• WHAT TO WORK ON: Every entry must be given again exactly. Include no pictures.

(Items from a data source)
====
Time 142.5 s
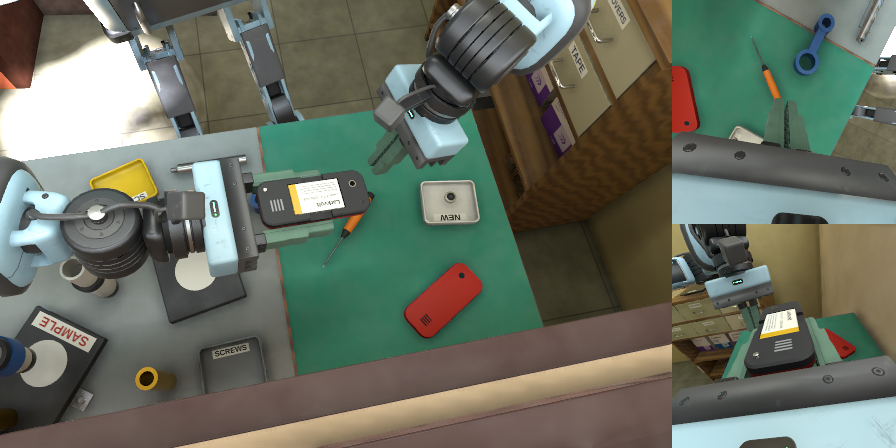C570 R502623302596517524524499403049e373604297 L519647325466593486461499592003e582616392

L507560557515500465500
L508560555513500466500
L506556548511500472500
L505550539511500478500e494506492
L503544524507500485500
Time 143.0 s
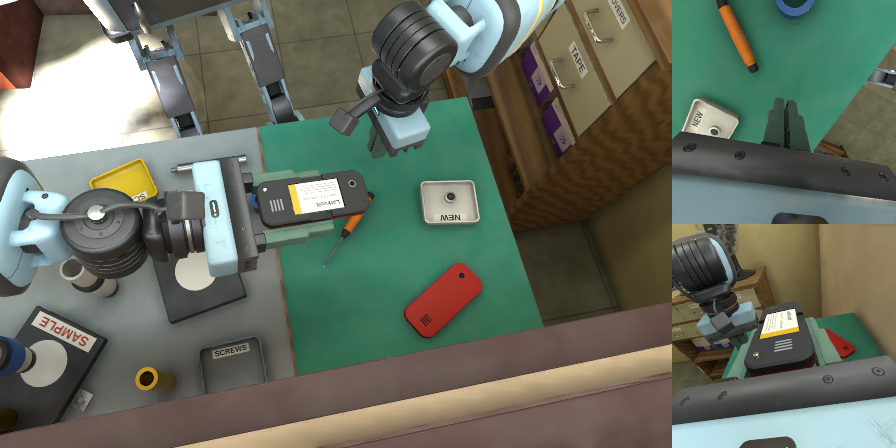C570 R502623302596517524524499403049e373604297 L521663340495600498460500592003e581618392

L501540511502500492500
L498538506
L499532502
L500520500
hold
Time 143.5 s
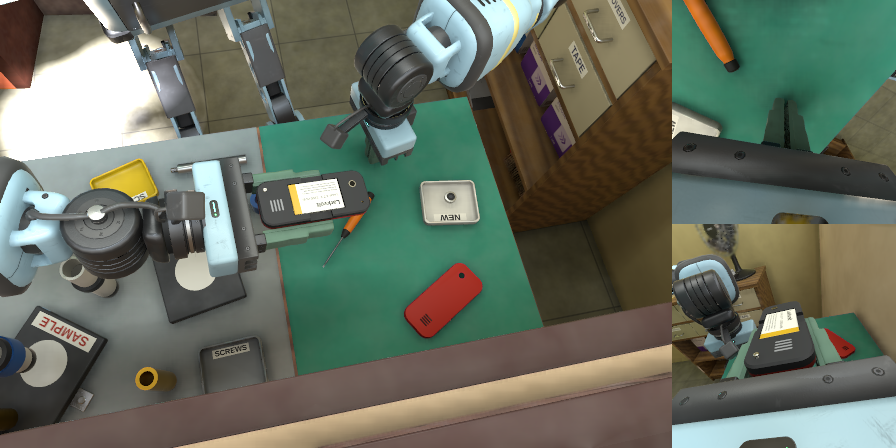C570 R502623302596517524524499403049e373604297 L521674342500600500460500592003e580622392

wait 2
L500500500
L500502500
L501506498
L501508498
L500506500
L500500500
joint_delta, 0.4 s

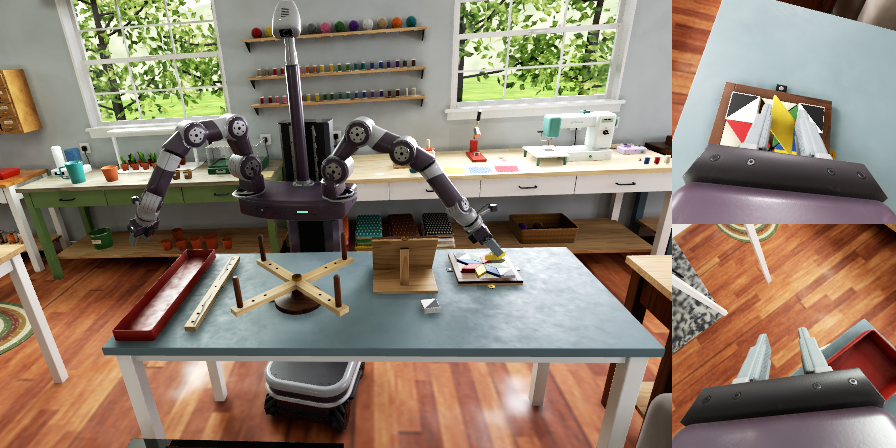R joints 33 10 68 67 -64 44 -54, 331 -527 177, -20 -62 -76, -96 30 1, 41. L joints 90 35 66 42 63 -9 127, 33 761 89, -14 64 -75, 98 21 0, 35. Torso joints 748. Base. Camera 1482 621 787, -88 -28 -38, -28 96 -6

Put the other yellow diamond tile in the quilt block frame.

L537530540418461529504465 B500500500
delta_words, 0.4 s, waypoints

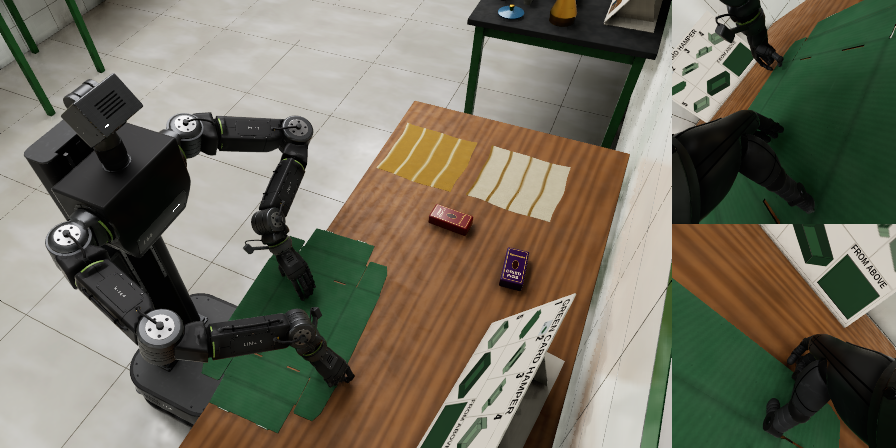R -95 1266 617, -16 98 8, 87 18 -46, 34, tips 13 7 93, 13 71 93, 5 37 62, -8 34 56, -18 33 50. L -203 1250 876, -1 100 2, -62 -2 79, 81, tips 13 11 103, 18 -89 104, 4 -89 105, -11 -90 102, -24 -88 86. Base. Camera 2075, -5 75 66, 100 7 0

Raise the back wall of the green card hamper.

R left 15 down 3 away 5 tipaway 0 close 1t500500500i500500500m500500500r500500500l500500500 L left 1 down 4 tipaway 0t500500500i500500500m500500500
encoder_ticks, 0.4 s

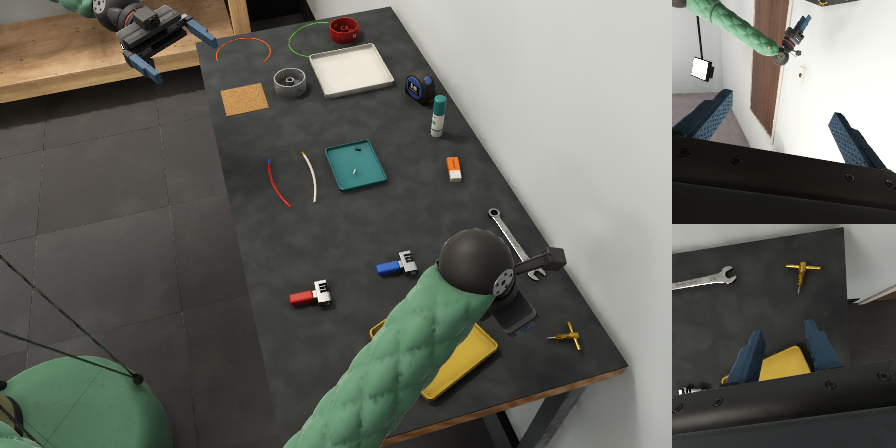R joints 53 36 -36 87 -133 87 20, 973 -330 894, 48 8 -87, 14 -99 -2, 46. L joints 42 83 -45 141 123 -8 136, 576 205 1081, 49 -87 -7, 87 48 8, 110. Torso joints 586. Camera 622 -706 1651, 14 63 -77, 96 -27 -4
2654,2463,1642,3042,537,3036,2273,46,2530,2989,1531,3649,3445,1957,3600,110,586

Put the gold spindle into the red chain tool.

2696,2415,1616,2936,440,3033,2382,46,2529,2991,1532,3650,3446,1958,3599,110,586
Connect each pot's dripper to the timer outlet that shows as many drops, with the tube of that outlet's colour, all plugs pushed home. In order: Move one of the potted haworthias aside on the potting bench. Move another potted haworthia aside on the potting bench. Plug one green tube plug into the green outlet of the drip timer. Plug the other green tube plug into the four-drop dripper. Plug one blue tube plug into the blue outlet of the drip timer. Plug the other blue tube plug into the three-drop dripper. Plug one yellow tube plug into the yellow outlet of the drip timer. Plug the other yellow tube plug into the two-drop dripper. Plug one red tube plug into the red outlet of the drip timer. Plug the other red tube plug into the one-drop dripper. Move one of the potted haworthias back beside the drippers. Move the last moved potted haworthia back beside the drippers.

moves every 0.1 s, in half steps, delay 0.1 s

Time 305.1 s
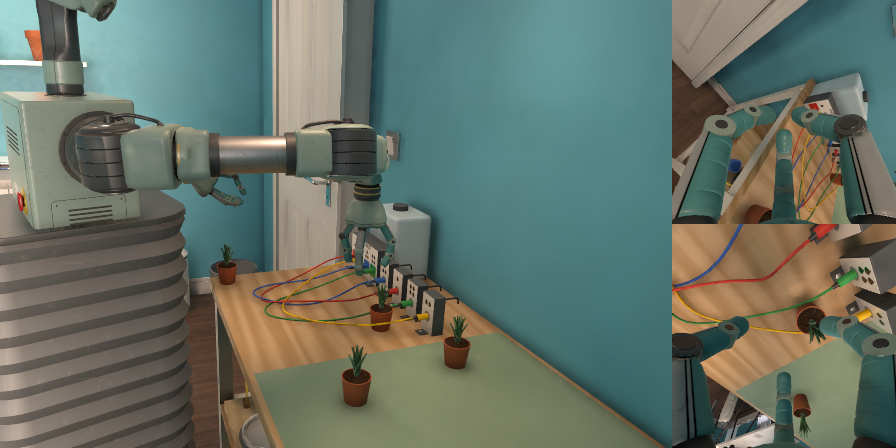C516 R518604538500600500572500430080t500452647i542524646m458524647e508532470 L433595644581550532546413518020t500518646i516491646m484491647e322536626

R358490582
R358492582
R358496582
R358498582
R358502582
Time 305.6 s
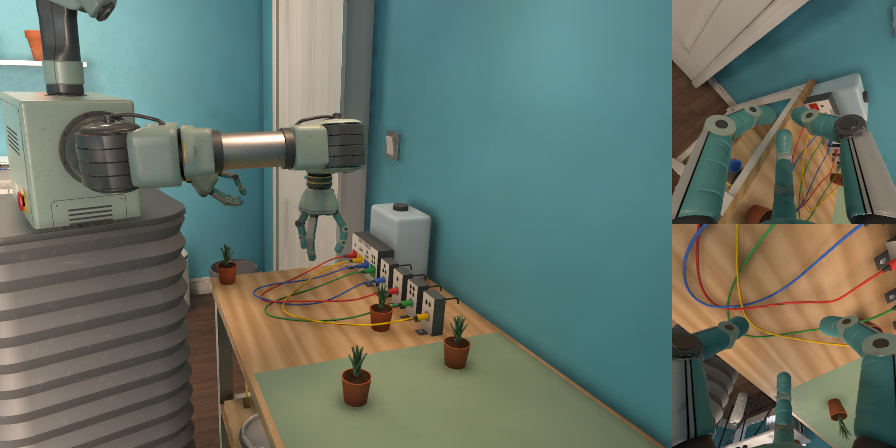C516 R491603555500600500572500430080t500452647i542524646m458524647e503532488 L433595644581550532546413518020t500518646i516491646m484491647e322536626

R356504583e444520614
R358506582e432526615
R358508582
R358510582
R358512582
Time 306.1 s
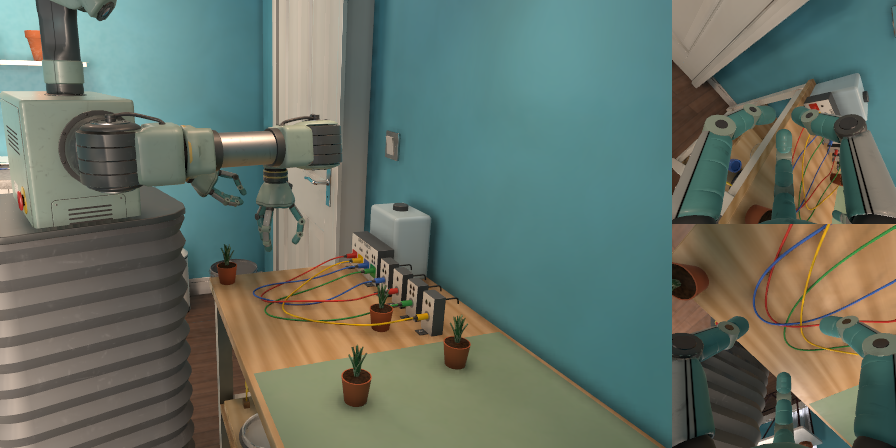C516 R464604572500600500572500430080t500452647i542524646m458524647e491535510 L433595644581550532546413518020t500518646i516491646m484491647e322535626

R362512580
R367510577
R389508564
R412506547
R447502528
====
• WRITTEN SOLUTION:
Time 142.5 s
C570 R502623302596517524524499403049e373604297 L519647325466593486461499592003e582616392

L507560557515500465500
L508560555513500466500
L506556548511500472500
L505550539511500478500e494506492
L503544524507500485500
Time 143.0 s
C570 R502623302596517524524499403049e373604297 L521663340495600498460500592003e581618392

L501540511502500492500
L498538506
L499532502
L500520500
hold
Time 143.5 s
C570 R502623302596517524524499403049e373604297 L521674342500600500460500592003e580622392

wait 2
L500500500
L500502500
L501506498
L501508498
L500506500
L500500500
joint_delta, 0.4 s

R joints 33 10 68 67 -64 44 -54, 331 -527 177, -20 -62 -76, -96 30 1, 41. L joints 90 35 66 42 63 -9 127, 33 761 89, -14 64 -75, 98 21 0, 35. Torso joints 748. Base. Camera 1482 621 787, -88 -28 -38, -28 96 -6

Put the other yellow diamond tile in the quilt block frame.

L537530540418461529504465 B500500500
delta_words, 0.4 s, waypoints

R -95 1266 617, -16 98 8, 87 18 -46, 34, tips 13 7 93, 13 71 93, 5 37 62, -8 34 56, -18 33 50. L -203 1250 876, -1 100 2, -62 -2 79, 81, tips 13 11 103, 18 -89 104, 4 -89 105, -11 -90 102, -24 -88 86. Base. Camera 2075, -5 75 66, 100 7 0

Raise the back wall of the green card hamper.

R left 15 down 3 away 5 tipaway 0 close 1t500500500i500500500m500500500r500500500l500500500 L left 1 down 4 tipaway 0t500500500i500500500m500500500
encoder_ticks, 0.4 s

R joints 53 36 -36 87 -133 87 20, 973 -330 894, 48 8 -87, 14 -99 -2, 46. L joints 42 83 -45 141 123 -8 136, 576 205 1081, 49 -87 -7, 87 48 8, 110. Torso joints 586. Camera 622 -706 1651, 14 63 -77, 96 -27 -4
2654,2463,1642,3042,537,3036,2273,46,2530,2989,1531,3649,3445,1957,3600,110,586

Put the gold spindle into the red chain tool.

2696,2415,1616,2936,440,3033,2382,46,2529,2991,1532,3650,3446,1958,3599,110,586
Connect each pot's dripper to the timer outlet that shows as many drops, with the tube of that outlet's colour, all plugs pushed home. In order: Move one of the potted haworthias aside on the potting bench. Move another potted haworthia aside on the potting bench. Plug one green tube plug into the green outlet of the drip timer. Plug the other green tube plug into the four-drop dripper. Plug one blue tube plug into the blue outlet of the drip timer. Plug the other blue tube plug into the three-drop dripper. Plug one yellow tube plug into the yellow outlet of the drip timer. Plug the other yellow tube plug into the two-drop dripper. Plug one red tube plug into the red outlet of the drip timer. Plug the other red tube plug into the one-drop dripper. Move one of the potted haworthias back beside the drippers. Move the last moved potted haworthia back beside the drippers.

moves every 0.1 s, in half steps, delay 0.1 s

Time 305.1 s
C516 R518604538500600500572500430080t500452647i542524646m458524647e508532470 L433595644581550532546413518020t500518646i516491646m484491647e322536626

R358490582
R358492582
R358496582
R358498582
R358502582
Time 305.6 s
C516 R491603555500600500572500430080t500452647i542524646m458524647e503532488 L433595644581550532546413518020t500518646i516491646m484491647e322536626

R356504583e444520614
R358506582e432526615
R358508582
R358510582
R358512582
Time 306.1 s
C516 R464604572500600500572500430080t500452647i542524646m458524647e491535510 L433595644581550532546413518020t500518646i516491646m484491647e322535626

R362512580
R367510577
R389508564
R412506547
R447502528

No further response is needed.